We have sequenced now using the low-input protocol five different individuals and the individual results are much better in terms of completeness and contiguity. However, since each low-input SMRT cell yields around 10-13x coverage, the draft assemblies are a bit fragmented and I would like to pool all the libraries together and obtain a more contiguous genomic reference. My attempts so far with the 2, 3, 4 and the 5 pooled libraries with hifiasm have been not so successful. The pooled genome assembly is highly fragmented and the reconstructed genome size is way bigger than expected. I am assuming that this might be due the heterozigosity and the generation of a multitude of haplotigs during the sequence reconstruction. I am currently playing around with hifiasm and adjusting the purge duplication parameters to see if I have any improvements.

Additionally, I would like to try Hi-Canu as well, but I wonder if I will face the same similar issue I am having with hifiasm. Is there a way to generate a "squashed" haploid assembly ignoring the different haplotigs and heterozigosity using Hi-Canu fine-tuning the parameters? Or the haplotig purging must be done separately using third party software like "purge_dups"?

Below you can find the genomescopeplots using the five pooled libraries:

image

Best regards and thanks again for the help, André

skoren commented 1 year ago

You'd likely face similar issues. You can increase the error rate in HiCanu, as you did previously, but that loses one of the main advantages of HiFi data (accuracy). You'd also end up with an assembly mixing different individuals throughout the contigs which is probably not what you want. Your best option is probably to run the samples separately and then compare the assemblies and take the best representation of a genomic region from all samples. Random luck or coverage variation might mean one region of a genome is better assembled in one sample than another. That is, chr1 might come from sample 1 while chr2 is from sample 2. This would still result in a final assembly mixing individuals but at least those switches would be outside the contigs (the contigs would only mix between the two haplotypes within an individual).

deoliveira86 commented 1 year ago

Hello @skoren,

Thanks for answering so fast and for the advice. I agree that I might have a better chance of increasing the contiguity of my reconstructions by post-processing the individual assemblies rather than trying to assemble all the pooled five samples together. Do you have any suggestion of such tool that would recognize these homologous genomic regions and extract the best representative?

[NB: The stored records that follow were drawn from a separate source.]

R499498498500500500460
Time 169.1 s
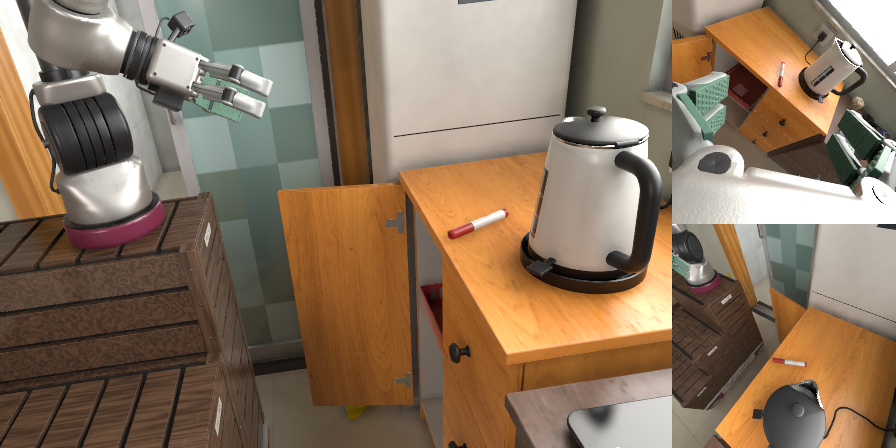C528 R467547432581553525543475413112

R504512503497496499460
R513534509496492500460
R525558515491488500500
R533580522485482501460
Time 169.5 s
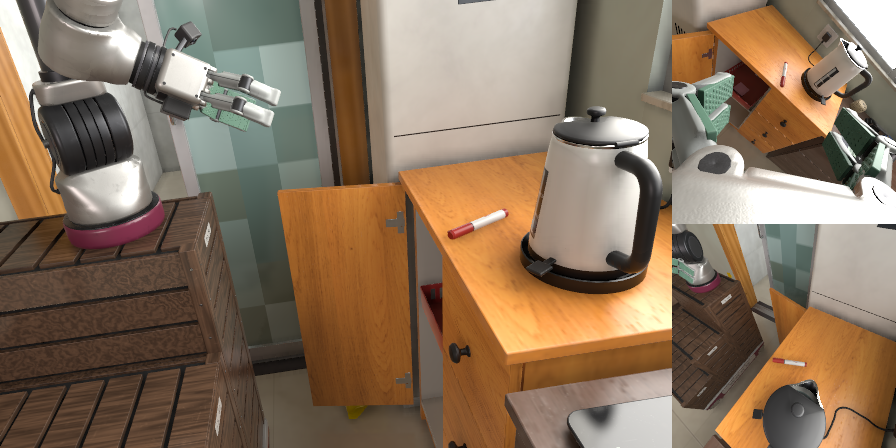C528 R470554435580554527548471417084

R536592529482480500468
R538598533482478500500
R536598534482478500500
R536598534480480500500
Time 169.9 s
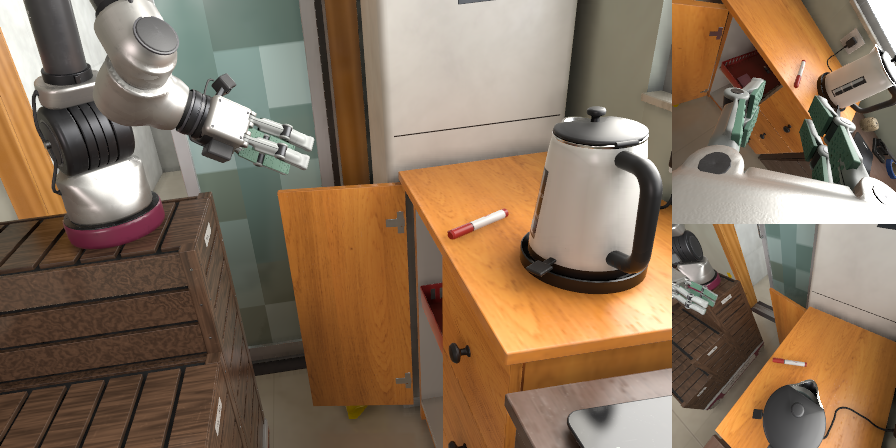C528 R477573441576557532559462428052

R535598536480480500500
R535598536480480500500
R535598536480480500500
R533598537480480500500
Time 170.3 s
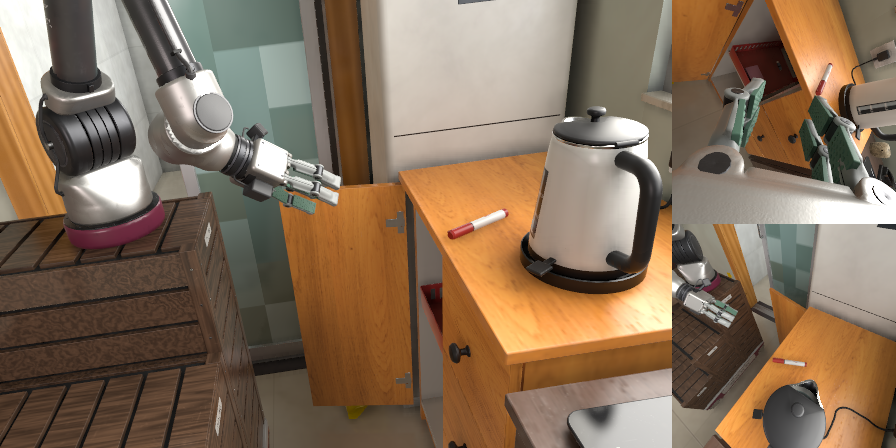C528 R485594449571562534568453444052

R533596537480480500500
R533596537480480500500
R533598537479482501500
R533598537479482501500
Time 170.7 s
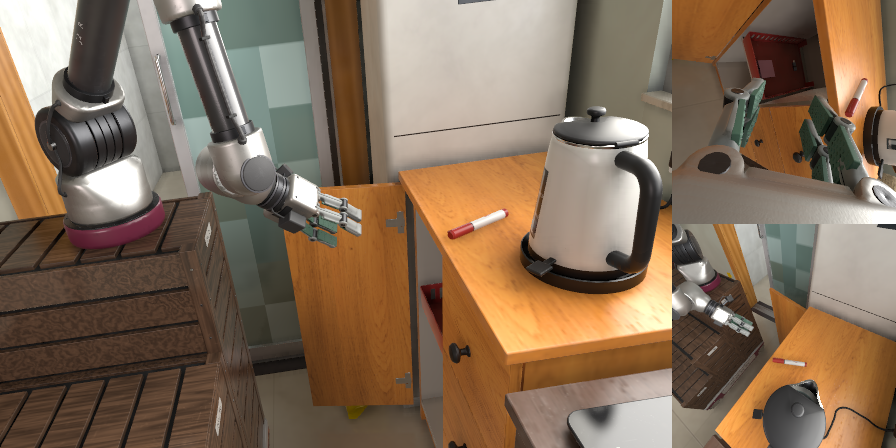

I am aware of Ragtag (https://github.com/malonge/RagTag), however, I am unsure with I can provide multiple assemblies at once, most likely I need to do this in a pairwise and stepwise manner.

skoren commented 1 year ago

I am not aware of a tool to do the multi-way analysis, no. I would suggest picking one assembly (the most continuous/accurate by QV) and aligning the others against it.

deoliveira86 commented 1 year ago

Hello @skoren, okay. I will try to implement your suggestions and as soon as I have an outcome I let you know. I am closing this issue now. Cheers!